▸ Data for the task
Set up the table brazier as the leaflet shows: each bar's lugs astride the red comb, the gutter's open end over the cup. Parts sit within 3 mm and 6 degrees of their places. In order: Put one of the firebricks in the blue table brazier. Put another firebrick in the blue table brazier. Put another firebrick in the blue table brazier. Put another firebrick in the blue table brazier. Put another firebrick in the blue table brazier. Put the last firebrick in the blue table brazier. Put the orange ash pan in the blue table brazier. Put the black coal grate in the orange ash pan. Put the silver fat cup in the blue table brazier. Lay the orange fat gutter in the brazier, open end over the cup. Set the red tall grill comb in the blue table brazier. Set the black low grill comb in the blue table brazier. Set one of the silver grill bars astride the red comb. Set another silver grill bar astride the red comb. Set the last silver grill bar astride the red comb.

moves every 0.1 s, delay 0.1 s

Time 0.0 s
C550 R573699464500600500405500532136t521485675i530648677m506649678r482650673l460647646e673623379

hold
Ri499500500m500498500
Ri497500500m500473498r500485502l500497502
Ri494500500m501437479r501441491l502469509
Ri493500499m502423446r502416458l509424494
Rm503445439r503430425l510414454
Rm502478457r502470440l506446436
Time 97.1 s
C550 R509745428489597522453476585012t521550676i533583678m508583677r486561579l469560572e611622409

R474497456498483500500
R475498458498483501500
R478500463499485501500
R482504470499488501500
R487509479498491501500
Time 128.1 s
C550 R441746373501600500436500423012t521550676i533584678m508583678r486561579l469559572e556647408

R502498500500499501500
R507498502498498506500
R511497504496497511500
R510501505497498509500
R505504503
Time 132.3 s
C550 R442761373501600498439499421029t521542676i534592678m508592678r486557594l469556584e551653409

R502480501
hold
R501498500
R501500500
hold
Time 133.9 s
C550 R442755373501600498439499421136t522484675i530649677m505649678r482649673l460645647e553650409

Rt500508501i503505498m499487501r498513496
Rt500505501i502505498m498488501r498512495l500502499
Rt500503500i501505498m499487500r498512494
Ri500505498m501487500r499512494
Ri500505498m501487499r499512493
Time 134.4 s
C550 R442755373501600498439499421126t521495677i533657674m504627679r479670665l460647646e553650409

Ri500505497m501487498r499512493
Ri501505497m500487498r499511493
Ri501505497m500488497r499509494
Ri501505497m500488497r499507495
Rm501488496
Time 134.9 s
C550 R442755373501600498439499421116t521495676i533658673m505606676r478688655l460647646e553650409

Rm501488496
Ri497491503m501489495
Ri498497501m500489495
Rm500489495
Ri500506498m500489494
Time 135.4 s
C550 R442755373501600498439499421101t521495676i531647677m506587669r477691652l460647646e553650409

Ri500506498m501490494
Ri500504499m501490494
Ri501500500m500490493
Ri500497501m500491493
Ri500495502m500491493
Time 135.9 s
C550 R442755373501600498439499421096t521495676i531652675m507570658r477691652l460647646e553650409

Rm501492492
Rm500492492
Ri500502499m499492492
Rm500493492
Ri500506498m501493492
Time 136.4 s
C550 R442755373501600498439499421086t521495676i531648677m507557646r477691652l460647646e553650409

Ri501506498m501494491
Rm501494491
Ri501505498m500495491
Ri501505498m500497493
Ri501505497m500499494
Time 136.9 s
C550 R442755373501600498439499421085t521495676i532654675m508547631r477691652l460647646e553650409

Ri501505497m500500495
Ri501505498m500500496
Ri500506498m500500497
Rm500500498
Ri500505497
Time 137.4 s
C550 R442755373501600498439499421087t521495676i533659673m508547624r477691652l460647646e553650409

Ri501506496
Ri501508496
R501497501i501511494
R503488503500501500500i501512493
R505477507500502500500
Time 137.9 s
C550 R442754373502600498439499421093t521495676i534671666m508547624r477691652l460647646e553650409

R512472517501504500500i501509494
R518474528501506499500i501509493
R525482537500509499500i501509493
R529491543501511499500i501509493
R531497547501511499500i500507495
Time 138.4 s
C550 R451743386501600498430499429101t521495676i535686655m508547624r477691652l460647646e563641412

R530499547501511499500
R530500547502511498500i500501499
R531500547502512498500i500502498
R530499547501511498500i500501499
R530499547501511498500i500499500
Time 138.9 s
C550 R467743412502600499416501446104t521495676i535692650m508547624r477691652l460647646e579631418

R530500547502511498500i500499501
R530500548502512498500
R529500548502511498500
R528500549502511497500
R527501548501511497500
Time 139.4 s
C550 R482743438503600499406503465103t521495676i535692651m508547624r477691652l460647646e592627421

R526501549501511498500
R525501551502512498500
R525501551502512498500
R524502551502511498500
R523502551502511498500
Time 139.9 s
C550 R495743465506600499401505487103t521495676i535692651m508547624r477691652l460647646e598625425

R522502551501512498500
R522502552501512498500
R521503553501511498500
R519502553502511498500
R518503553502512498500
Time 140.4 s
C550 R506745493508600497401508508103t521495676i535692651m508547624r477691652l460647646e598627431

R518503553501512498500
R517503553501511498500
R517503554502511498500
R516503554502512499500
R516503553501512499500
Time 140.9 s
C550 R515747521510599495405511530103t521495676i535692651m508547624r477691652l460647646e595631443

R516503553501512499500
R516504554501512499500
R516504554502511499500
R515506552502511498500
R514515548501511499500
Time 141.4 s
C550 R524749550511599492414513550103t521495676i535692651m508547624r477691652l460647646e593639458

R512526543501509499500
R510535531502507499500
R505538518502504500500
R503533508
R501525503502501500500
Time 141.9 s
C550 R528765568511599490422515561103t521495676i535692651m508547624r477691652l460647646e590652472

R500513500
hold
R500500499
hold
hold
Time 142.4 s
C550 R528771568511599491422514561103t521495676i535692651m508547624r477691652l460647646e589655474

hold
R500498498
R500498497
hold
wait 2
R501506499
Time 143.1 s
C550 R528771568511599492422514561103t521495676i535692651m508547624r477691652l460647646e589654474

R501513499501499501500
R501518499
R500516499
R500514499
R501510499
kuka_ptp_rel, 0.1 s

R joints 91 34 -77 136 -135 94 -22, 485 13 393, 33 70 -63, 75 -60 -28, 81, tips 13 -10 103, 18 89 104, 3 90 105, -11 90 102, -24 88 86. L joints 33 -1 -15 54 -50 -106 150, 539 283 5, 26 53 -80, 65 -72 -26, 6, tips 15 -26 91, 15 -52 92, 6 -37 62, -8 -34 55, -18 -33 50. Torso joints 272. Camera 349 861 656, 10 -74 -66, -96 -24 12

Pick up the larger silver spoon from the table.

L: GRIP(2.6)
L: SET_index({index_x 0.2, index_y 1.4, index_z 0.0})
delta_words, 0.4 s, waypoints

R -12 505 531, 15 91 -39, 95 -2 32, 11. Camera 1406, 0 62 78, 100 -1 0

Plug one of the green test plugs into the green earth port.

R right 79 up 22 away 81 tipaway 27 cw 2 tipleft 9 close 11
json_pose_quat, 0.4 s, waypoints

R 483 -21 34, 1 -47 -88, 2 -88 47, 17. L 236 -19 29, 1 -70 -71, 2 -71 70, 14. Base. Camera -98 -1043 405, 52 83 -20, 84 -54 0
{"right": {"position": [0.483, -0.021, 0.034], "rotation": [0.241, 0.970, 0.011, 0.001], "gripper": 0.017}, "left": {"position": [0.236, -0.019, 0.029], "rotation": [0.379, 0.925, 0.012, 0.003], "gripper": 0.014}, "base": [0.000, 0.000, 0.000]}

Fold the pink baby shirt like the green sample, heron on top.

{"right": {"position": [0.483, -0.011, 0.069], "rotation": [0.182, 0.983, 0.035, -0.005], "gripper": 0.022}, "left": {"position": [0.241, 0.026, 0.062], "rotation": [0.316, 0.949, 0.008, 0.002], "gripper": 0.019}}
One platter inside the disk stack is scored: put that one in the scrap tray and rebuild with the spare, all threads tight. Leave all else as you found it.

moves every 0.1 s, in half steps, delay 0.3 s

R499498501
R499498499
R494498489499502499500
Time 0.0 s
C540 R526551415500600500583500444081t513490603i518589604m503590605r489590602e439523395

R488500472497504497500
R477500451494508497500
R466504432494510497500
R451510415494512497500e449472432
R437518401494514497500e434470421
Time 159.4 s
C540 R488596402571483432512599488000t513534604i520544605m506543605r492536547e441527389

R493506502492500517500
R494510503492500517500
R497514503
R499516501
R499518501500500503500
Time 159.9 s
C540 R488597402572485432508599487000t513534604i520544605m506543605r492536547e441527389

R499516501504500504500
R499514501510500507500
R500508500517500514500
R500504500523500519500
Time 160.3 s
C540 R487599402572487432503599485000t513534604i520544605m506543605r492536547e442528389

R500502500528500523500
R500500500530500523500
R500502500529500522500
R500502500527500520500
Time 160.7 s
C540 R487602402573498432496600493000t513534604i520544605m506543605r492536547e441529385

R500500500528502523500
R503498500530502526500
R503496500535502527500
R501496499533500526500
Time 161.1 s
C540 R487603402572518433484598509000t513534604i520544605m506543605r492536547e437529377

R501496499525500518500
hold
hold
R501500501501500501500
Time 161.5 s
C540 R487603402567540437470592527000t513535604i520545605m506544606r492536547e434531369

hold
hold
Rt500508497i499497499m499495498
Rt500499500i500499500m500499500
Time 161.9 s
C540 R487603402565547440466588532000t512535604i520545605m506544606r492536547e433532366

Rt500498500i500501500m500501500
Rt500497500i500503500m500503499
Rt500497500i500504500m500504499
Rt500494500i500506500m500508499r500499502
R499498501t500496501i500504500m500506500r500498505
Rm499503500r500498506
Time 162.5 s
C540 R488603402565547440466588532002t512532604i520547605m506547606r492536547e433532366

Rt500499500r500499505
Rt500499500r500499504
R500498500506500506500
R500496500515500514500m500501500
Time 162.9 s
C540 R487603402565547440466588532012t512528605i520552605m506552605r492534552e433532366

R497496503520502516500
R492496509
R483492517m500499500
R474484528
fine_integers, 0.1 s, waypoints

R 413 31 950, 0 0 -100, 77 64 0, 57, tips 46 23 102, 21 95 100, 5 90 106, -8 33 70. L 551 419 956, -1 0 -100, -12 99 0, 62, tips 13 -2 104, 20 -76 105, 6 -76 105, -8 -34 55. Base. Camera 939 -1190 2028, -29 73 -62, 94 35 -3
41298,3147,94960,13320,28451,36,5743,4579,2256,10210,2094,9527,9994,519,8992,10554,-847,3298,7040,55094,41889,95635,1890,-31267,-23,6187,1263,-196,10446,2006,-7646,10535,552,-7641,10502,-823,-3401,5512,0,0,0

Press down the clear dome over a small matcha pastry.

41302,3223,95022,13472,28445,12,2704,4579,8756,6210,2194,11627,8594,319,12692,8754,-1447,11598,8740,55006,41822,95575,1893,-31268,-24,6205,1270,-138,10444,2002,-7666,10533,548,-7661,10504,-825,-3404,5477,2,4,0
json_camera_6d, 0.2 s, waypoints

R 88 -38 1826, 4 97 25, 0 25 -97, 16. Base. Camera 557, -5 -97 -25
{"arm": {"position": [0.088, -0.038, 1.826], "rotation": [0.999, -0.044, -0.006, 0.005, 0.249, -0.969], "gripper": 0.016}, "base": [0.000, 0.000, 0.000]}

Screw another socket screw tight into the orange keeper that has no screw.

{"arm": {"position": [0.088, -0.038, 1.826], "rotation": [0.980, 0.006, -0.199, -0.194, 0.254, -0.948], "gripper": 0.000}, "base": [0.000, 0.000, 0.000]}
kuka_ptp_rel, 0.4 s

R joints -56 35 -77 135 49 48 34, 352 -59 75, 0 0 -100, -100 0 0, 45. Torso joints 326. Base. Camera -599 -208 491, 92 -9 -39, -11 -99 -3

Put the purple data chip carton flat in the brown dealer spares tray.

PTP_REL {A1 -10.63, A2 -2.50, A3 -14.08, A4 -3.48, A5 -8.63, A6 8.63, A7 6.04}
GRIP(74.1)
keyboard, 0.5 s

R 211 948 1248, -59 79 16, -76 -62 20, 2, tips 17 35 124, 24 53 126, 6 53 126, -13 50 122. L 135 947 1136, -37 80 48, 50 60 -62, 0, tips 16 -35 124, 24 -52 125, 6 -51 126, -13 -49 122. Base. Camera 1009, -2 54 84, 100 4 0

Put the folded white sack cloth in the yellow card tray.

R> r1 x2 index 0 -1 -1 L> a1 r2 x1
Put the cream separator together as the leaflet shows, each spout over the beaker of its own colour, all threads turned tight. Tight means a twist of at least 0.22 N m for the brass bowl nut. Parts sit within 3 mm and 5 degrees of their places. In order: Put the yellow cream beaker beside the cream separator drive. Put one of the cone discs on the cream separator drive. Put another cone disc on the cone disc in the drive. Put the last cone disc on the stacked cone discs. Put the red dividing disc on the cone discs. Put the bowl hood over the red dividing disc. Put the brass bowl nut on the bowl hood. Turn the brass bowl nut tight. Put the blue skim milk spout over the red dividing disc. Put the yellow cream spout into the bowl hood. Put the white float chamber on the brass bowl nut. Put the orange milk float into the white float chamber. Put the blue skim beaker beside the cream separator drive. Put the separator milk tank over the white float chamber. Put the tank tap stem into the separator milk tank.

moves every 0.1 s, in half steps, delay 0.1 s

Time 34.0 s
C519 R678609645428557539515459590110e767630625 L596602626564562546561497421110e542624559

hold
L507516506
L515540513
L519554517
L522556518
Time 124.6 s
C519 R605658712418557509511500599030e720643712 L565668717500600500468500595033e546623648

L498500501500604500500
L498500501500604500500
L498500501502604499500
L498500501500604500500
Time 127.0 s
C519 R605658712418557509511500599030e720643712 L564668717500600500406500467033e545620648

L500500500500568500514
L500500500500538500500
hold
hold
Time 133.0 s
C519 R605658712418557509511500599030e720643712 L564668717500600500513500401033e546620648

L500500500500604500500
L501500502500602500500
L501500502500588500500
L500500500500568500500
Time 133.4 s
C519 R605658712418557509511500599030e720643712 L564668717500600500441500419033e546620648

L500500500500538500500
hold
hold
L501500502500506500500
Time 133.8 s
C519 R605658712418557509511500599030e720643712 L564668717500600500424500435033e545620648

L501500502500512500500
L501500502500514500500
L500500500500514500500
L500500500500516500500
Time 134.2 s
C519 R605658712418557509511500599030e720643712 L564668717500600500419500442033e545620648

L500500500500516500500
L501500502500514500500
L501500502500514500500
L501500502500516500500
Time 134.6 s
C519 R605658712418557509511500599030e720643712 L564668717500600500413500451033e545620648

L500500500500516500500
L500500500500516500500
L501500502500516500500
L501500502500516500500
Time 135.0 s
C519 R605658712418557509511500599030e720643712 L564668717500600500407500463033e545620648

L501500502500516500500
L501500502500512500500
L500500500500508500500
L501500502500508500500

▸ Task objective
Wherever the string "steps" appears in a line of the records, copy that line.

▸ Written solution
moves every 0.1 s, in half steps, delay 0.3 s
moves every 0.1 s, in half steps, delay 0.1 s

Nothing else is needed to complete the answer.